Tesla has had a backlog of orders for the vehicle for years, but the question now is whether people who have ordered a Model X will start pulling their orders and demanding their $5,000 deposit back because of the high price.
Are the Model X’s specs good enough for the price?
Indeed, the features of the Model X are quite impressive, and Jonas notes that they did have very high expectations for it, which Tesla was able to deliver. However, the analyst also points out that the Model X pricing appears to have a higher average transaction price that’s as much as $25,000 higher than it is for the Model S. He said it’s also about $10,000 to $15,000 higher than they had been expecting based on early spec options and list pricing.
Further, even though the average transaction prices will probably decline gradually over time as Tesla adds the lower-spec models into the production mix, he still thinks the Model X will be priced higher than they expected. As a result, he believes Tesla might struggle to meet expectations for volumes.
Further, he said the automaker will have to lower the price of the SUV in order to deliver over 20,000 vehicles next year. In addition to cutting his target price for Tesla, he also trimmed his delivery estimates for the Model S by 5,000 to 10,000 units starting next year and going through 2018.

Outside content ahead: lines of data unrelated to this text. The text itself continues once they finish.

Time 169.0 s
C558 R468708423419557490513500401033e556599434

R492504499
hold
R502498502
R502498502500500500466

Tesla already struggling to meet volume expectations
In a report last week, Jefferies analysts Dan Dolev and Trevor Young pointed out that Tesla has a very difficult road this quarter in order to meet its previously provided guidance for units. The automaker announced last week that it had delivered about 11,580 vehicles during the September quarter, which was in line with guidance.
However, this means that in order to meet the low end of the full year guidance, Tesla will have to deliver 16,843 vehicles during the fourth quarter. The automaker will have to deliver 19,343 vehicles to reach the midpoint of guidance and 21,843 units to make the high end.

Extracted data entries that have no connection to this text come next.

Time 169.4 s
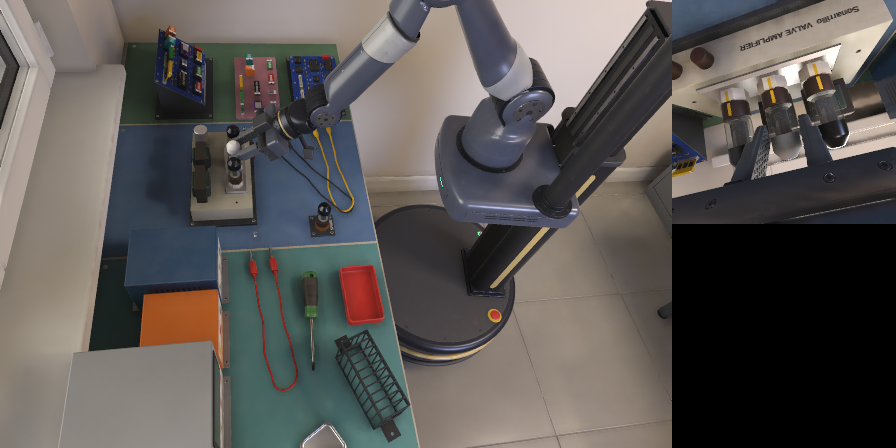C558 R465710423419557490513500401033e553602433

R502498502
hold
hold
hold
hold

Assuming that production of the Model S remains about flat, the company will have to deliver about 4,300 Model X’s during the fourth quarter, which seems like a tall order as it only delivered a handful last week to top executives and board members.
Can Tesla ramp production fast enough
The Jefferies team noted that with the one-week planned shutdown during the third quarter, Tesla produced about 1,300 vehicles per week. However, in order to meet guidance for the full year, the automaker will have to up production 89% quarter over quarter to 1,700 vehicles per week.
Nonetheless, Jonas maintained his Buy rating and $365 per share price target on Tesla. Shares of Tesla Motors edged lower in early trading, falling as much as 2.06% to $241.07 per share.